Here’s a simple HTML code which will serve the purpose.
<!DOCTYPE html>
<html>
<head>
<title>Sentiment Analysis</title>
<script src="https://ajax.googleapis.com/ajax/libs/jquery/3.5.1/jquery.min.js"></script>
<script>
$(document).ready(function () {
$("#submitBtn").click(function () {
var text = $("#textInput").val();
$.ajax({
type: "POST",
url: "https://europe-west1-hazel-tea-390307.cloudfunctions.net/sentiment_analysis_2",
data: JSON.stringify({ "text": text }),
contentType: "application/json",
success: function (response) {
$("#result").text("Sentiment: " + response);
}
});
});
});
</script>
</head>
<body>
<h1>Sentiment Analysis</h1>
<input type="text" id="textInput" placeholder="Enter a sentence" />
<button id="submitBtn">Submit</button>
<p id="result"></p>
</body>
</html>
This will provide a web page like below.
If you want to design it further, here is an example CSS code.

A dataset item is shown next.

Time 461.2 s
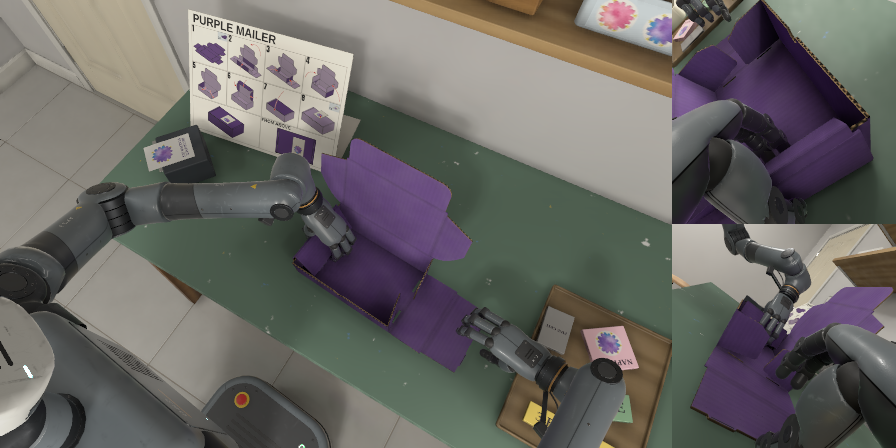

But you must include the following line in the header of your HTML script.
<link rel="stylesheet" type="text/css" href="styles.css">
Add a CSS code, as per your preferred colours and designs, and name it as the “styles.css”.
Postman and API Endpoint
Postman is a popular collaboration platform and API development tool that allows you to make HTTP requests and test APIs. It provides a user-friendly interface for constructing and sending requests, inspecting responses, and debugging API interactions.
To use Postman for the above task of triggering the Google Cloud Function and performing sentiment analysis, follow these steps:
- Install Postman:
- Download and install Postman from the official website based on your operating system.

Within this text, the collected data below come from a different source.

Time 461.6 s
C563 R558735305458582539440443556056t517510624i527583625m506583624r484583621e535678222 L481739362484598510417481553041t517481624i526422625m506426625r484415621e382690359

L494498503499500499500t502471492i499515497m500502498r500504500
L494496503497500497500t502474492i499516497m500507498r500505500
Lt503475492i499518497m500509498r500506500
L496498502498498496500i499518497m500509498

- Obtain the Google Cloud Service’s URL: Deploy your Google Cloud Service (Google Cloud Functions, Google Cloud Run etc…) and note down the URL endpoint that is generated.
- You may also run the web application in your local machine, in that case use the local host URL for an example:http://localhost:8080/sentiment-analysis
- You will need to create a new workspace in the Postman before creating a new Request.
- Configure Postman to Send HTTP Request: Open Postman on your machine.
- Select the “Request” tab to create a new request
- Choose the HTTP request method as “POST”.
- Enter the Cloud Function URL obtained earlier in the request URL field.
- Set the “Content-Type” header to “application/json”.
- In the request body, provide the input text as a JSON payload. For example:
{ “text”: “This is a sample text for sentiment analysis.” } |
- Click the “Send” button to send the request to the Cloud Function.
- View the Sentiment Analysis Result: Postman will display the response received from the Cloud Function. The sentiment analysis result (positive, negative, or neutral) will be included in the response body. You can inspect the response to see the sentiment analysis output.
Conclusion
In conclusion, we have explored the process of building a sentiment analysis web application using Hugging Face’s Transformer library, Python Transformers package and Google Cloud Storage Bucket. By leveraging the power of natural language processing, we learned how to analyse the emotions behind user-provided feedback. Our application, powered by a Python script, employed Hugging Face’s Transformer library to perform sentiment analysis. Showed a way to display the results on a user-friendly web interface, also made accessible through an API endpoint. We unlocked the potential of sentiment analysis and gained valuable insights from textual data. Continue to discover the world of sentiment analysis.